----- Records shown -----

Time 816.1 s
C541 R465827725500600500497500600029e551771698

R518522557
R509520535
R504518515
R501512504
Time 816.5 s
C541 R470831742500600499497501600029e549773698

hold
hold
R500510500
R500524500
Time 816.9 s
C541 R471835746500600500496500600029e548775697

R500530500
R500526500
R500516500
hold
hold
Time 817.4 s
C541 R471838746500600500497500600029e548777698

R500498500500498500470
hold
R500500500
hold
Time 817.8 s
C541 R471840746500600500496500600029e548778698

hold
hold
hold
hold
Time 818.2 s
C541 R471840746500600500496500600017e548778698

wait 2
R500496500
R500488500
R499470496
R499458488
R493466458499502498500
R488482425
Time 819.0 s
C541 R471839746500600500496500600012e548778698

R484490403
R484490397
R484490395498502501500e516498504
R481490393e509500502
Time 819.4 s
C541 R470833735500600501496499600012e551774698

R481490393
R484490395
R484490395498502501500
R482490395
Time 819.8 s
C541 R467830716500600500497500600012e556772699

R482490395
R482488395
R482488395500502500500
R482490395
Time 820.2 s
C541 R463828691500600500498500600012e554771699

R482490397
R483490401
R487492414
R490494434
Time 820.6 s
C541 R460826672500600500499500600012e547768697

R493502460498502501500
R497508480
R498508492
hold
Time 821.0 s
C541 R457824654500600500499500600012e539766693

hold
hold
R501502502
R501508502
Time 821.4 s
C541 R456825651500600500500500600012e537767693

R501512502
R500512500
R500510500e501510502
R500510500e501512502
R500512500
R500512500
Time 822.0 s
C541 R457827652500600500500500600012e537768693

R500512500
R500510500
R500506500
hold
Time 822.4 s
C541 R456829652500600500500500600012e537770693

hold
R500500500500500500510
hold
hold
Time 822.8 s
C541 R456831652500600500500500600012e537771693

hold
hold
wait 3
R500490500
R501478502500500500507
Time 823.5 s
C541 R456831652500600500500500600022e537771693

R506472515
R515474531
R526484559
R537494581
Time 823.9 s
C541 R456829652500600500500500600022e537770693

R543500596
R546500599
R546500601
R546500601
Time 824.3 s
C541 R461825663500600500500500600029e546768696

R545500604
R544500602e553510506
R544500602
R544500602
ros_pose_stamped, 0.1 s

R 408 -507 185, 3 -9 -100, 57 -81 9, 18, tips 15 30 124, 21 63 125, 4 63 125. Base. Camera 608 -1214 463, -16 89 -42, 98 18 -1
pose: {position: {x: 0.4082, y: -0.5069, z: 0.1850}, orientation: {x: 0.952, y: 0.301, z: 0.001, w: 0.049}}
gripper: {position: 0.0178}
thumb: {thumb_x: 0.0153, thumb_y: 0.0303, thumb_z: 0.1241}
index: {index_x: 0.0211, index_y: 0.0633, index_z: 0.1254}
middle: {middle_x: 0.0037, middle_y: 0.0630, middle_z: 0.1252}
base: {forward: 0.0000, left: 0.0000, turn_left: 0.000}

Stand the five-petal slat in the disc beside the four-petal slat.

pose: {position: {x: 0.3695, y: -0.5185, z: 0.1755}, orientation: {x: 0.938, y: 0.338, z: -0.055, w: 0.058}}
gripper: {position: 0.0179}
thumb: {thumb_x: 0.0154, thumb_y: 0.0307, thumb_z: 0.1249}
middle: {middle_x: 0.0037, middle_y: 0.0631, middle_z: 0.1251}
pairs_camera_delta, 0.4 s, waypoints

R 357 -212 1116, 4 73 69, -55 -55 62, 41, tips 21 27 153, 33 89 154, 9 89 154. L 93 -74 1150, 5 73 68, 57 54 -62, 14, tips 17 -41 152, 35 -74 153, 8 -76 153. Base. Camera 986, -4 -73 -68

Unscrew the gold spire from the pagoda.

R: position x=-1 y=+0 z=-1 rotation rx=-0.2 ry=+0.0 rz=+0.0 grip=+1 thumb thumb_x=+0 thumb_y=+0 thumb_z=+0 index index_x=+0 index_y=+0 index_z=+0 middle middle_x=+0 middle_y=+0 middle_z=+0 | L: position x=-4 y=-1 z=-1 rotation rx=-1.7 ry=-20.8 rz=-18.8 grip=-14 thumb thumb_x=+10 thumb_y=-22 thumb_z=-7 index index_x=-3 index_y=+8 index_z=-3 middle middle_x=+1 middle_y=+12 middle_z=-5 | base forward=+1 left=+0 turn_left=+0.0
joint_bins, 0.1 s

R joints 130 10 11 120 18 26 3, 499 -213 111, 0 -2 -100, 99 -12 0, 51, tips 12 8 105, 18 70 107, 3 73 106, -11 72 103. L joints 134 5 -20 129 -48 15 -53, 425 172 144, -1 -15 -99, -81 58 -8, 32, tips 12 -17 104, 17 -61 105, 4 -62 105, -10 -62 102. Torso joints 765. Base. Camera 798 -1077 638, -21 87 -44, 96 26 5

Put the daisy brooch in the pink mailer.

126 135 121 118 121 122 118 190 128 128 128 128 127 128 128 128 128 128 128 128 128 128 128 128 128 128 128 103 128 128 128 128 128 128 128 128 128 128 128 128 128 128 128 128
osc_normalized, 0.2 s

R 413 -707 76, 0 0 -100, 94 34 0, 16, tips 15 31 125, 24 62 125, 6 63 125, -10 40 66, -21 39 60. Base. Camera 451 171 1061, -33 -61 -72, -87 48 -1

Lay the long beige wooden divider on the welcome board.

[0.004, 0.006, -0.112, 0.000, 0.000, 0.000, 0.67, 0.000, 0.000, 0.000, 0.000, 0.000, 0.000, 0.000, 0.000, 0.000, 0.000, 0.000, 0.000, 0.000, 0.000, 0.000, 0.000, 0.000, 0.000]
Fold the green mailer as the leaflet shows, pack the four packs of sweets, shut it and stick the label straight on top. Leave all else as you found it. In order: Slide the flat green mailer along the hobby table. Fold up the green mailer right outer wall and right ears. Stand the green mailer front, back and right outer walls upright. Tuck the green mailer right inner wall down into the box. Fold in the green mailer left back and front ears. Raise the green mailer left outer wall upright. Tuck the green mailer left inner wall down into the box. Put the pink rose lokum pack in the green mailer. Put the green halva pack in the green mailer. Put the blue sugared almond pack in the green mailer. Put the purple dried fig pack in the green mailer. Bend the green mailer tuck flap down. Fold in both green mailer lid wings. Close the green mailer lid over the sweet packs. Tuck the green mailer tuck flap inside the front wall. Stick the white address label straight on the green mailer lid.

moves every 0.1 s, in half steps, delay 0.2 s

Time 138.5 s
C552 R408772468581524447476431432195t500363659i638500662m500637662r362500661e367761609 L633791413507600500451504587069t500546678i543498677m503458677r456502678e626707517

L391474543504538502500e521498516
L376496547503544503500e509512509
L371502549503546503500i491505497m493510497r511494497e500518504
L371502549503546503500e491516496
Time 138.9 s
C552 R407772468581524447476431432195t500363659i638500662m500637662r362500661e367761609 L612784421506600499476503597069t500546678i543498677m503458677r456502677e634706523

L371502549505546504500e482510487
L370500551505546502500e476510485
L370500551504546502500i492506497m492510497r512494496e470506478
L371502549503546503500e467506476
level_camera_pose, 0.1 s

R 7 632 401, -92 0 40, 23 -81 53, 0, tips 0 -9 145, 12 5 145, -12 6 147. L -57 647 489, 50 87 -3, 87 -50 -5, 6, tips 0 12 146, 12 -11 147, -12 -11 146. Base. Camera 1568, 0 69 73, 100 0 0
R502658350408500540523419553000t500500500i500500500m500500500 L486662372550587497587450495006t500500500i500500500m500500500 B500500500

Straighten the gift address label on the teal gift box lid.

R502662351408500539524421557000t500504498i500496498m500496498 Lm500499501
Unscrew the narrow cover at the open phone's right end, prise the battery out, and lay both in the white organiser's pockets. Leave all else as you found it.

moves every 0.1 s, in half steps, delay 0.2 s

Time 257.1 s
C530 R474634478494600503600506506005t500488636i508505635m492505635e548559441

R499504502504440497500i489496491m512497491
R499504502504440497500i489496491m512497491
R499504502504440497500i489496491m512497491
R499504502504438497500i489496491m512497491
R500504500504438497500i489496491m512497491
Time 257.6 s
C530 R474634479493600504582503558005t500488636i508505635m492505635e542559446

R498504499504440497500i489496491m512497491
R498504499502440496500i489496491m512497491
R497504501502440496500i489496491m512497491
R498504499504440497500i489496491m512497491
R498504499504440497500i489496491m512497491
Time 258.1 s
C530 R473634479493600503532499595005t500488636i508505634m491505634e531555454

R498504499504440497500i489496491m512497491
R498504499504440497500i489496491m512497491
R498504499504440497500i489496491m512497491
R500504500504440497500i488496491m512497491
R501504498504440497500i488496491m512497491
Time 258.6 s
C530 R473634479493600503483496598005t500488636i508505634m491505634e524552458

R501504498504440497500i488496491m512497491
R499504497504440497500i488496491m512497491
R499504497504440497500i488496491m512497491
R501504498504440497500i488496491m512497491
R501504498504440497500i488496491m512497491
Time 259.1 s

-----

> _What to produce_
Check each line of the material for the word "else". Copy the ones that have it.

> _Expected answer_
Fold the green mailer as the leaflet shows, pack the four packs of sweets, shut it and stick the label straight on top. Leave all else as you found it. In order: Slide the flat green mailer along the hobby table. Fold up the green mailer right outer wall and right ears. Stand the green mailer front, back and right outer walls upright. Tuck the green mailer right inner wall down into the box. Fold in the green mailer left back and front ears. Raise the green mailer left outer wall upright. Tuck the green mailer left inner wall down into the box. Put the pink rose lokum pack in the green mailer. Put the green halva pack in the green mailer. Put the blue sugared almond pack in the green mailer. Put the purple dried fig pack in the green mailer. Bend the green mailer tuck flap down. Fold in both green mailer lid wings. Close the green mailer lid over the sweet packs. Tuck the green mailer tuck flap inside the front wall. Stick the white address label straight on the green mailer lid.
Unscrew the narrow cover at the open phone's right end, prise the battery out, and lay both in the white organiser's pockets. Leave all else as you found it.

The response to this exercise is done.